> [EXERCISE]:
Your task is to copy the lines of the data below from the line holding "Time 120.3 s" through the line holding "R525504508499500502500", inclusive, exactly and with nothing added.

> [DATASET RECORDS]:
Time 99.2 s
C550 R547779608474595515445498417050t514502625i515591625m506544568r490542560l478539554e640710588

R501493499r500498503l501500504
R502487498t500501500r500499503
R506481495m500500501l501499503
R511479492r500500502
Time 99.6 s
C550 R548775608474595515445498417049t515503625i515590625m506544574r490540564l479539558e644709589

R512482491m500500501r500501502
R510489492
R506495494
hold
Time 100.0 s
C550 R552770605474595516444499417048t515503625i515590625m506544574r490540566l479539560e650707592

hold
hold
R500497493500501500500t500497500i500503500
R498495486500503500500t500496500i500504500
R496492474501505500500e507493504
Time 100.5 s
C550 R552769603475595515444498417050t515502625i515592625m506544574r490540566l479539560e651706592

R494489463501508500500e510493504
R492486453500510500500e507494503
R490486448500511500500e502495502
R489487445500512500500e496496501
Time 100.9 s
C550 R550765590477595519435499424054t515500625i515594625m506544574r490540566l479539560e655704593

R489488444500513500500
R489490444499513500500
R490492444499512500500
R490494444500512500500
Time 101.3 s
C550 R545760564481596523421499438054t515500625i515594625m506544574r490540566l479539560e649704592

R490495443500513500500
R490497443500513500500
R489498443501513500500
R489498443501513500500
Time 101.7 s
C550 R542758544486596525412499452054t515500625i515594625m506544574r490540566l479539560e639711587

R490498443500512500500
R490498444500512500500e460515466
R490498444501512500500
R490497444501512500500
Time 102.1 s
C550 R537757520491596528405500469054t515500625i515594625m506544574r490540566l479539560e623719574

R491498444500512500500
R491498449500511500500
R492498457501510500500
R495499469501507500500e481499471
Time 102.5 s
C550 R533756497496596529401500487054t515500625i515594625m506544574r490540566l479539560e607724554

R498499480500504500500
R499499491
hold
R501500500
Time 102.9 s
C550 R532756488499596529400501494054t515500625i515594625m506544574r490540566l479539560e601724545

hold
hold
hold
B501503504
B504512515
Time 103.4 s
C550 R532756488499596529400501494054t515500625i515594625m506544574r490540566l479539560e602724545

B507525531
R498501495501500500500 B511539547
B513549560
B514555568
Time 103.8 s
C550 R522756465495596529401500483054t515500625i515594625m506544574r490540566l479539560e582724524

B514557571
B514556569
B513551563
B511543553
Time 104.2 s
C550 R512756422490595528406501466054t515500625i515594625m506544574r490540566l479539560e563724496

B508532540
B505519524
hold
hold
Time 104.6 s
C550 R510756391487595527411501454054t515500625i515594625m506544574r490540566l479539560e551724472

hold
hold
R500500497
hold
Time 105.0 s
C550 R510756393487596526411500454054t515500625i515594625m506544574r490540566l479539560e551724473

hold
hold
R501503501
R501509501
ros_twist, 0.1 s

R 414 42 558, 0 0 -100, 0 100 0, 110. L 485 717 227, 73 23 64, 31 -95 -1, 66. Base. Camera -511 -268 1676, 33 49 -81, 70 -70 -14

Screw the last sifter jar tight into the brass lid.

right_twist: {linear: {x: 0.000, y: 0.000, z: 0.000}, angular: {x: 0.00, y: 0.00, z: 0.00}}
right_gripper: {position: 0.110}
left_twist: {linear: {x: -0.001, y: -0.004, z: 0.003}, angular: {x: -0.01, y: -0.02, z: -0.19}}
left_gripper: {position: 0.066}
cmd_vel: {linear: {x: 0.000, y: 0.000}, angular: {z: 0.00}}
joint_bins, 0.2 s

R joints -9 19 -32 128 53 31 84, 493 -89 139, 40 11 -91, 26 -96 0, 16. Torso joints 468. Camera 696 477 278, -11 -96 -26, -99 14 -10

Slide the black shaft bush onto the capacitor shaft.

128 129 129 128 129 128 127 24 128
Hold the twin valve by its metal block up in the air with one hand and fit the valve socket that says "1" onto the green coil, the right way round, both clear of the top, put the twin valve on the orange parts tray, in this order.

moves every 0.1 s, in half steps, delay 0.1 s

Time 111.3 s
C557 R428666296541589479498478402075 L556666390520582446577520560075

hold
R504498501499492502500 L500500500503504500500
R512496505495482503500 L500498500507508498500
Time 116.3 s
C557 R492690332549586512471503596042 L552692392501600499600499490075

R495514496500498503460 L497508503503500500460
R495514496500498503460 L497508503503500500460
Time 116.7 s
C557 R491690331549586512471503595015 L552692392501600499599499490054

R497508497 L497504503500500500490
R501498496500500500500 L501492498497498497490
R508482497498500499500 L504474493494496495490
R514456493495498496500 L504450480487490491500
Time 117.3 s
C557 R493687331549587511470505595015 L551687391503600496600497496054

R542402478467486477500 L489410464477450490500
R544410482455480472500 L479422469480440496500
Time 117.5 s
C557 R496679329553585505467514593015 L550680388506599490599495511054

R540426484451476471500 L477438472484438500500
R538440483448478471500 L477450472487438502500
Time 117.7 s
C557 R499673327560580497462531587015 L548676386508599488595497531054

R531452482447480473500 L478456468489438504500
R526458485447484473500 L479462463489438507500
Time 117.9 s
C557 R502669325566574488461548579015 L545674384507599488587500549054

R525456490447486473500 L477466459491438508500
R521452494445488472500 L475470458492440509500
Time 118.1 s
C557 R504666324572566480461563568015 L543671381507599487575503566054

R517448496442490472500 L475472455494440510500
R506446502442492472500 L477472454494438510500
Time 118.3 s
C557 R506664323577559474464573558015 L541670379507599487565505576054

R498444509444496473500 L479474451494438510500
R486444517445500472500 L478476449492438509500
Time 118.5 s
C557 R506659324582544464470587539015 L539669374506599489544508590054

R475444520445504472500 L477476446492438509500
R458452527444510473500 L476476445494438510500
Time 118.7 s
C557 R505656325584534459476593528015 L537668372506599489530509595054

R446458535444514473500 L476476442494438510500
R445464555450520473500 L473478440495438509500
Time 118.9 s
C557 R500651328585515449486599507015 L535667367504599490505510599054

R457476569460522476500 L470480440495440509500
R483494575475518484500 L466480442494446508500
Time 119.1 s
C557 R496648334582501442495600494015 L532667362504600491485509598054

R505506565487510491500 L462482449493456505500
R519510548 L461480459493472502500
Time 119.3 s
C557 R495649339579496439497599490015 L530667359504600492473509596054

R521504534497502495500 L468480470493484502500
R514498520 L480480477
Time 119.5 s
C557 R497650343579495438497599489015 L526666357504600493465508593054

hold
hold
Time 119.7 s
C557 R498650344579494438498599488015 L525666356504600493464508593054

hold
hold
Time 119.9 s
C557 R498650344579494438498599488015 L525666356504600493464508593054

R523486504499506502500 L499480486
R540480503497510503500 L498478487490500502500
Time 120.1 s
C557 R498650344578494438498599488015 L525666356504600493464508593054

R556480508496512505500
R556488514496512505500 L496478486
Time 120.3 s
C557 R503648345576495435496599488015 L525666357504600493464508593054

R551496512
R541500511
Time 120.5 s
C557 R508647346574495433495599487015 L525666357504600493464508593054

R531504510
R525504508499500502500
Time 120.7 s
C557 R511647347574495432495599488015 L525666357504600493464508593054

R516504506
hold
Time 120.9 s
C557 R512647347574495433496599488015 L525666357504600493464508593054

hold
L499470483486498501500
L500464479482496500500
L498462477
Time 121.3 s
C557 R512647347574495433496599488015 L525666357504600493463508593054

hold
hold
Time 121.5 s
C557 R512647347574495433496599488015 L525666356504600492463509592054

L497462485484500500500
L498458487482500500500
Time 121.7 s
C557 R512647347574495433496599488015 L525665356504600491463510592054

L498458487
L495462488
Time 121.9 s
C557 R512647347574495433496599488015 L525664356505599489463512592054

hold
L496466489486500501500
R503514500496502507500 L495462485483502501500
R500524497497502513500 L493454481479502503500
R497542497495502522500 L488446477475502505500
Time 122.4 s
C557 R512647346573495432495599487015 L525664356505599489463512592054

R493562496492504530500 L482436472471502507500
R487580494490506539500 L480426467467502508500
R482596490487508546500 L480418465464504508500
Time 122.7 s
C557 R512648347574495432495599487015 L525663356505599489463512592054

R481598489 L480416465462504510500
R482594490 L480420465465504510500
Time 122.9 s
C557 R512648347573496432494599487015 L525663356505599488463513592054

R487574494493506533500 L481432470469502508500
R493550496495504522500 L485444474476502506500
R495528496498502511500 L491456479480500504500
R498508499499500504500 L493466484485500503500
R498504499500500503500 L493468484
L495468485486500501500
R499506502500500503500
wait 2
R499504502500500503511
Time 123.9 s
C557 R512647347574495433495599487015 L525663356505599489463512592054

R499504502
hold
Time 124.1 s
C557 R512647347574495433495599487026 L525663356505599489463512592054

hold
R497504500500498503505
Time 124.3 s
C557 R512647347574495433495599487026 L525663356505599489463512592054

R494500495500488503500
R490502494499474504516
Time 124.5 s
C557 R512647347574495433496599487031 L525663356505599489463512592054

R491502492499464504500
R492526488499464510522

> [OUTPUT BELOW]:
Time 120.3 s
C557 R503648345576495435496599488015 L525666357504600493464508593054

R551496512
R541500511
Time 120.5 s
C557 R508647346574495433495599487015 L525666357504600493464508593054

R531504510
R525504508499500502500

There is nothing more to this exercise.